The Journal of Arthroplasty, Volume 32, Issue 8, 2417 - 2420

Risk-Benefit on Quality of Life After Total Knee Arthroplasty in Octogenarians

Lizaur-Utrilla, Alejandro et al.


Clinical outcomes of total knee arthroplasty (TKA) in very older patients have been widely studied, but the available evidence on quality of life (QOL) is limited. The objective was to evaluate the impact of TKA on the QOL in octogenarian patients and assess whether the risk-benefit justified surgery.


Prospective study comparing 143 octogenarian and 149 septuagenarian patients. QOL was assessed with the Short Form-12 (SF-12) and the Western Ontario and McMaster Universities Arthritis Index (WOMAC) questionnaires and functional outcomes with the Knee Society score (KSS). Comorbidity, complications, pain, and satisfaction were also assessed.

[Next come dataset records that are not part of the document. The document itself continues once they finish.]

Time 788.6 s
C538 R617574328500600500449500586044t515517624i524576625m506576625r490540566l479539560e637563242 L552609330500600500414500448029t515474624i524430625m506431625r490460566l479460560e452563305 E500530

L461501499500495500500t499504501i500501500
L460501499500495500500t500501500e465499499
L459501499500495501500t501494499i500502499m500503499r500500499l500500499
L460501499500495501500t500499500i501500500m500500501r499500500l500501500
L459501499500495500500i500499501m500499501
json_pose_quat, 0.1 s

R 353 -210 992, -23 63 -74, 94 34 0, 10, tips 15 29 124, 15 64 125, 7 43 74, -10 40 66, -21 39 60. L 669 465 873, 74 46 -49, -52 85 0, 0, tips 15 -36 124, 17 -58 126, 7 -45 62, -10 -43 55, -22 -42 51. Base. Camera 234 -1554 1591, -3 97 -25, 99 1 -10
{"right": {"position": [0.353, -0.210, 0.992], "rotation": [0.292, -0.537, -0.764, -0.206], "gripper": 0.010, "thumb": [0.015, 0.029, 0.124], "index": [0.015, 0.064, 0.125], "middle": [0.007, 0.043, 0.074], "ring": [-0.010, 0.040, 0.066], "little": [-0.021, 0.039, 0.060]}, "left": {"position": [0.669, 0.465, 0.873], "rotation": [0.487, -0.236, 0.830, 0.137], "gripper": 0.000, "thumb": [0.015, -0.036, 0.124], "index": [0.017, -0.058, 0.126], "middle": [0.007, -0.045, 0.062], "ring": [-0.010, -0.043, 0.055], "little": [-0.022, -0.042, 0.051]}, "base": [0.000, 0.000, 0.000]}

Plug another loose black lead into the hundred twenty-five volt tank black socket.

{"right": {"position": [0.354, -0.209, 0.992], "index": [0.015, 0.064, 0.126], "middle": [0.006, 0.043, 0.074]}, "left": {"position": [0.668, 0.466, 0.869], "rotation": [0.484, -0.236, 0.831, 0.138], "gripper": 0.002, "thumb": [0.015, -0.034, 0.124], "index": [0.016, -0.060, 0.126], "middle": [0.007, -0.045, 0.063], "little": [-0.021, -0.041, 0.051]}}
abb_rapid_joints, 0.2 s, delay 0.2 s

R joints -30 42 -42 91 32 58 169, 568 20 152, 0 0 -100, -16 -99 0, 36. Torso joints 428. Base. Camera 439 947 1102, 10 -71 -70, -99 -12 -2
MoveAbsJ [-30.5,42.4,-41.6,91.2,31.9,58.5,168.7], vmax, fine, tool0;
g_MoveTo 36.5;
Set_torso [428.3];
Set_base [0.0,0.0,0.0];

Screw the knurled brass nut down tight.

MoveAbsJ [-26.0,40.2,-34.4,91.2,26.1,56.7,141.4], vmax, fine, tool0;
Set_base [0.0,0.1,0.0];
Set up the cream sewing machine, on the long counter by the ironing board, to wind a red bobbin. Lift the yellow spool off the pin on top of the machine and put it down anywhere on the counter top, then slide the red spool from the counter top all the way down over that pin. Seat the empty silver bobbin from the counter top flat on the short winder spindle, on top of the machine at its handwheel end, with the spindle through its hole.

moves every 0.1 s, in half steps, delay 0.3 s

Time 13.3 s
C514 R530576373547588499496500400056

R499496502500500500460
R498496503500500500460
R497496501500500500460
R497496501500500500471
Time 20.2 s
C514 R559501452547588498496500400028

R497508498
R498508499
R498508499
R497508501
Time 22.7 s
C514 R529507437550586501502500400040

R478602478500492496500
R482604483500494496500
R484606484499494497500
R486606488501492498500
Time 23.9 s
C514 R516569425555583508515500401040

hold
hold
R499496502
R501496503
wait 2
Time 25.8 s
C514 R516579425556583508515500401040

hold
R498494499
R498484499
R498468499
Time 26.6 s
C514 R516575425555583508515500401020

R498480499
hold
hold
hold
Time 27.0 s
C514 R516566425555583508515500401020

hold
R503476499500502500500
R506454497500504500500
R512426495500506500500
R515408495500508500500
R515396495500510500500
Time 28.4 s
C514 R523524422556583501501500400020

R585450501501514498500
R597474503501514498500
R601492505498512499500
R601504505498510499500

Mean postoperative follow-up was 3.2 years (range, 2-5 years). Comorbidities, medical complications, transfusion rate, and length stay were not different between groups (P < .05). Comorbidities and complications had no influence on the outcomes. There were no significant differences in preoperative knee KSS, WOMAC, or SF-12 mental scores, but octogenarians had significantly lower functional KSS (P = .003) and SF-12 physical scores (P = .005). At the last follow-up, there were no significant differences in KSS, WOMAC, and SF-12 physical scores (P < .05), but octogenarians had higher SF-12 mental (P = .030) and satisfaction (P = .031) scores.


TKA provided pain relief, satisfaction, and improvement in QOL for octogenarian patients to the level of the septuagenarian patients. TKA was a suitable option for octogenarian patients with appropriate surgical indications and manageable risk.